There's no mystery surounding Brett Pill’s long, slow climb through the San Francisco Giants’ minor league system that culminated Thursday in his being called to the big league team struggling to find offense and stay in the National League West pennant race.
Pill is a 6-foot-4, 215-pound right-hand hitting first baseman who captured Giants’ fans’ imaginations this summer with 24 home runs and 104 RBIs at Class AAA Fresno. While the big club was in a free fall from the top of the NL West, thanks in large part to the most impotent offense in the league, Pill was hitting .310 with a .340 on-base percentage in Fresno.
While first baseman Aubrey Huff’s power numbers diminished and his average hovered around .245, Pill was slugging .531 in Class AAA ball with an .871 OPS. Giants’ fans wondered, loudly, why Pill remained in Fresno while San Francisco was falling to pieces, averaging fewer than 3 runs per game.
As mentioned, no great mystery surrounding why it the Giants until Aug. 31 to recall the most productive hitter in the Pacific Coast League. It turns out that PCL batting numbers are inflated to the point that every season produces a hitter or two or three in the league who have Class AAA stats that indicate certain big league stardom.

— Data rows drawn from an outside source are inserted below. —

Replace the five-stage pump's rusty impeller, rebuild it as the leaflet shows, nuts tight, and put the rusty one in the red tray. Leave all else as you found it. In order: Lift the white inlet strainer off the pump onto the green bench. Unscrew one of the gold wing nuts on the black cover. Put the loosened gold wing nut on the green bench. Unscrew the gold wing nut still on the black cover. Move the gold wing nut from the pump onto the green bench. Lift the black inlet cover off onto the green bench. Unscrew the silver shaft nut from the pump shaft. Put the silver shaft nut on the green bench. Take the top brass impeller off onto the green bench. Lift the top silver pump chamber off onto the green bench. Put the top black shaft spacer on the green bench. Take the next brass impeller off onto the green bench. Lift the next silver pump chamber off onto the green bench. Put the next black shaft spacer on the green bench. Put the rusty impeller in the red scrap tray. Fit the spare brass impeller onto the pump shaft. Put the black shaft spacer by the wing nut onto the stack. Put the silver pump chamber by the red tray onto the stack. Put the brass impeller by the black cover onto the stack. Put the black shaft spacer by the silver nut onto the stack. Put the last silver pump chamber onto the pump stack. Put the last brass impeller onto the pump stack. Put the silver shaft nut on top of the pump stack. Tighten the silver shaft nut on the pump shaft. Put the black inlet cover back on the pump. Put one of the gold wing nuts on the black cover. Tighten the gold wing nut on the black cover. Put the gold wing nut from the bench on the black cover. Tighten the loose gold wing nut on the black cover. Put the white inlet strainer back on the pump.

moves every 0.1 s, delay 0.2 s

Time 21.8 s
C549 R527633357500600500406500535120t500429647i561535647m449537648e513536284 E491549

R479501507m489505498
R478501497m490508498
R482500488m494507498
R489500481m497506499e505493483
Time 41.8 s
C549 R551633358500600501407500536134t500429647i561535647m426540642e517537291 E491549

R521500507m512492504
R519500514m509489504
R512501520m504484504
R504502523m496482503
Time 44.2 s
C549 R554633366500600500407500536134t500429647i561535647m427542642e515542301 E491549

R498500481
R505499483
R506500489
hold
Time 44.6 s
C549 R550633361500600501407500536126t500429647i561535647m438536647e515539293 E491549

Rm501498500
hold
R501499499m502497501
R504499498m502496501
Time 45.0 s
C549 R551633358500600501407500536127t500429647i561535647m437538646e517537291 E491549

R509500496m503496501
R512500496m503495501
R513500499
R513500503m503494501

Giants’ fans might remember that outfielder John Bowker was chasing the PCL Triple Crown in 2010, but never produced consistently in numerous trips to the big leagues with San Francisco. The Giants organization views Pill’s bat the way they viewed Bowker’s bat and, they felt, there was no rush to call on Pill and no reason to expect him to hit anywhere near in the big leagues what he was hitting in the PCL.
Pill’s 27 years old. Players aren’t prospects at 27. Rather, they’re holding on to the hope that they can break through to the big leagues. Pill’s done that, at last. Then, they hope they can prove close to 30 that they do have the tools to succeed in the big leagues. Giants outfielder Nate Schierholtz seemed to be headed off the 40-man roster last spring after failing to hit consistently in San Francisco. This season, as he neared 30, Schierholtz became a productive hitter and a defensive force in the outfield.

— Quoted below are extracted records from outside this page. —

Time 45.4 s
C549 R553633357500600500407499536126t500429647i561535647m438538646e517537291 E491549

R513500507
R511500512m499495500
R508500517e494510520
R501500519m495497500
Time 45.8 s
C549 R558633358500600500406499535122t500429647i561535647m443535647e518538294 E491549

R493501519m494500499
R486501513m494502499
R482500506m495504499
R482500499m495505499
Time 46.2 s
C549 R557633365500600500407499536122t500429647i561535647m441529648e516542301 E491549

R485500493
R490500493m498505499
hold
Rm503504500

Pill hopes to emulate Schierholtz’s success, as he inches toward age 30. If Pill can do that, the Giants will get some sort of boost from the first baseman down the stretch. If he turns out to be another Bowker or one of the dozens of PCL sluggers who lost longball power and points on their average once they left the Class AAA ball parks so friendly to hitters.
Pill is a first baseman. He has played a few games at third base, even played a bit at second base. The Giants tried to see if he had any versatility once Brandon Belt soared past Pill as the Giants first baseman of the future. (Belt was rushed to the major leagues this year because the club has struggled. He’s had MVP numbers in Fresno, yet has his batting average drooping near .200 in San Francisco.)

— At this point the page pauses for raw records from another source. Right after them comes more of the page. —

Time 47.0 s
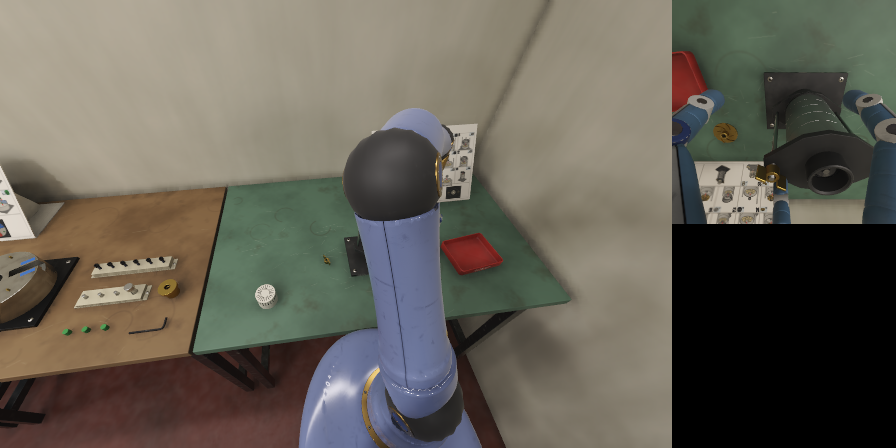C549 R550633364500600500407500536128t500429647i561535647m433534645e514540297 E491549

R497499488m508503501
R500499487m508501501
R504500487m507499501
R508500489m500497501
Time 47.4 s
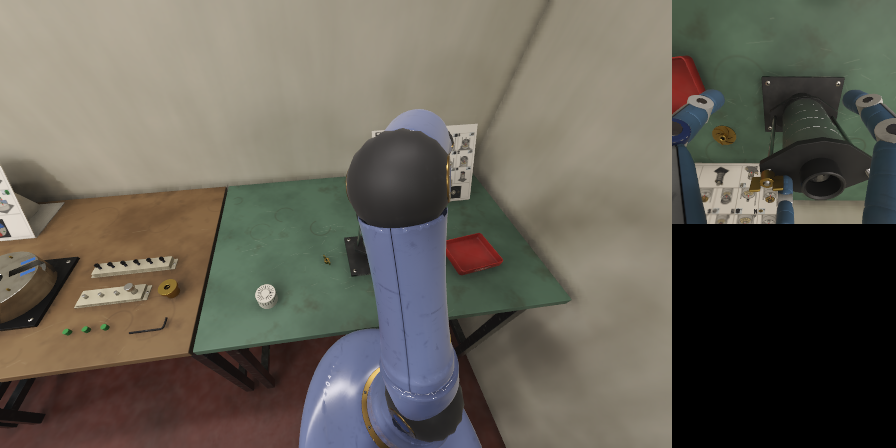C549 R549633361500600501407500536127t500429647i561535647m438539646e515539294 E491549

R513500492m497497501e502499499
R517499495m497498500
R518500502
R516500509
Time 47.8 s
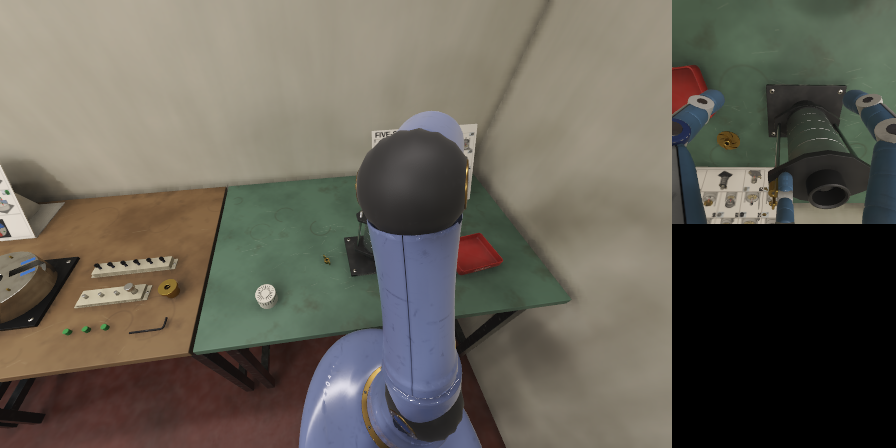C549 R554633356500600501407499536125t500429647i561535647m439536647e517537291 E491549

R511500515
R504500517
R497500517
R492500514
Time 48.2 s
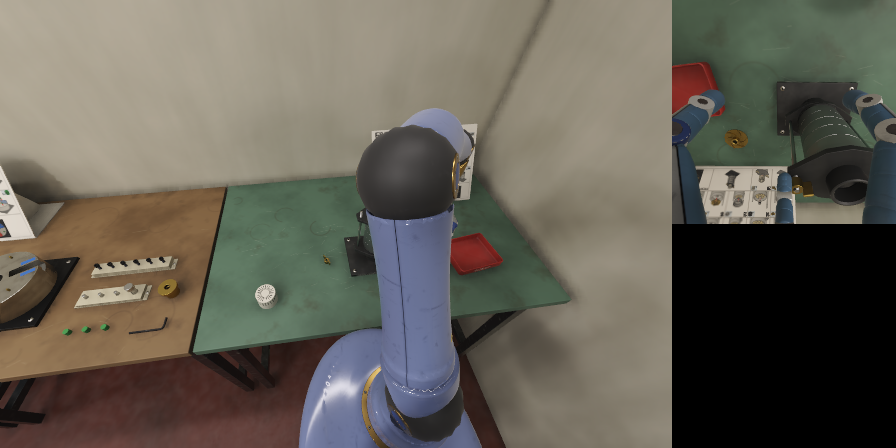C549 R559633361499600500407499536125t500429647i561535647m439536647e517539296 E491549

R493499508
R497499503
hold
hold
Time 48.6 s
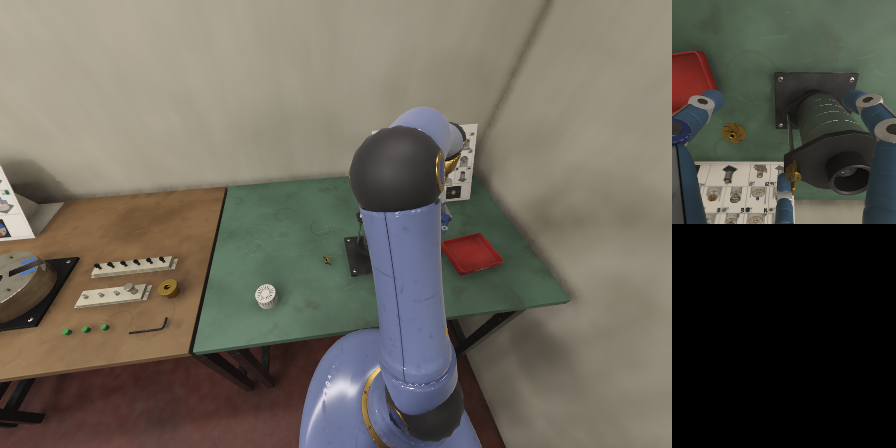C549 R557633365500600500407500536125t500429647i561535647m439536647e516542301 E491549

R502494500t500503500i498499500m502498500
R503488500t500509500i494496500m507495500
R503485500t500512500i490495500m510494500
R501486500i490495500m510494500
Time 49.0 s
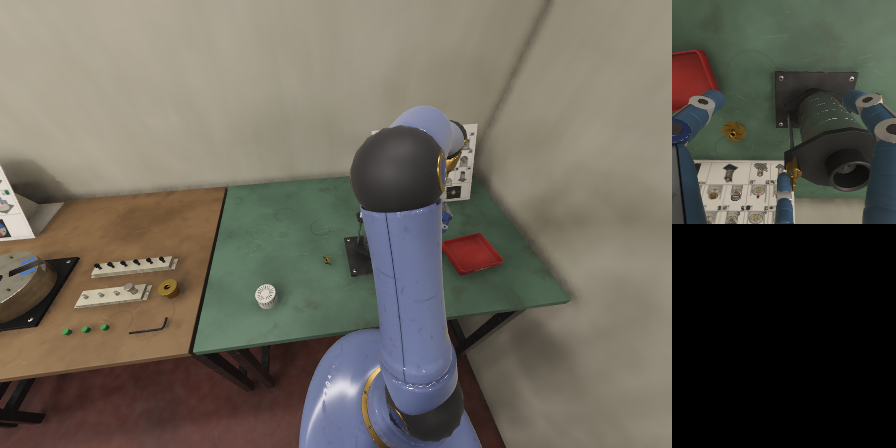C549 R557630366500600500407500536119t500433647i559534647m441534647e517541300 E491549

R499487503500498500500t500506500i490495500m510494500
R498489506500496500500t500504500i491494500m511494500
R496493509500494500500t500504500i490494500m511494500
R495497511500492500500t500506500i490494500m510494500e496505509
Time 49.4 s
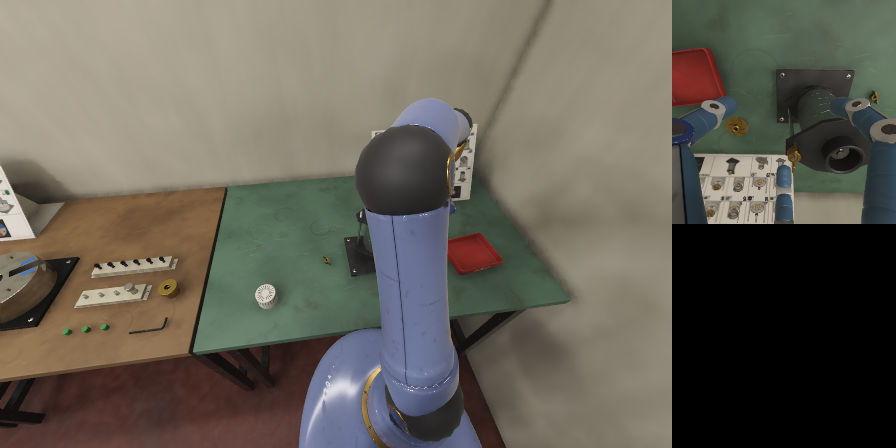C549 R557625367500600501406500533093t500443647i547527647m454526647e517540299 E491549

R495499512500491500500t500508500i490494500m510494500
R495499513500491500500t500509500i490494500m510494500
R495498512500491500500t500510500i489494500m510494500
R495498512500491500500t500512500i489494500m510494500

Pill has shown marked improvement in key areas this summer. His slugging percentage is up from .433 a year ago. His 36 doubles show he doesn’t need to hit home runs to help the decrepit Giants’ ois OPS and his OBP are up, too. He has cut down on his strikeouts every year since 2008 when he whiffed 85 times in Class A ball at San Jose. Pill struck out just 53 times in 516 at-bats in Fresno.
Pill doesn’t walk much, just 24 times this season in Class AAA. He won’t tear things up on the bases, though, with 31 steals in 735 minor league games.
The Giants just hope Pill can supply a spark with the bat. The organization might not consider him a true prospect, but Huff and the other veterans have performed so miserably that the club decided that Pill’s performance with the bat in Class AAA earned him a chance to show he can do better.
Unlike veteran outfielder Pat Burrell who was also added to the big league roster Thursday, Pill provides the Arizona Diamondbacks’ pitching staff a blank slate to work from. If Pill can take advantage of being an unknown commodity, with no big league scouting report available to pitchers, he can make a difference in the crucial, three-game series beginning Friday against Arizona.
The guess is that Pill will play first base against tough left-hand pitchers. Giants’ fans might want him to play first base, at least, against all rightys. He’ll pinch-hit, trying to improve on the bench performances of now departed Miguel Tejada and Aaron Rowand.
Pill hasn’t played the outfield in the minor leagues, or during a stellar collegiate career at Cal State Fullerton. It’s unlikely he’ll play any third or second, especially given that the club was hurt by defensive inadequacies as the losses began to mount.
There’s no mystery about why Pill stayed buried in the minor leagues for so long. There’s a long line of PCL sluggers ahead of him who failed in the big leagues. The Giants are, admittedly, desperate and looking for lightning in a bottle and … that’s why Pill finally got the call to San Francisco.
Fans who expect an eye-popping run-producer should consider Bowker’s story as they consider Pill’s potential contribution. However, even the bit of power Bowker supplied in his sporadic big league tenure with the Giants would be a welcome thing in San Francisco with the Diamondbacks due in town Friday.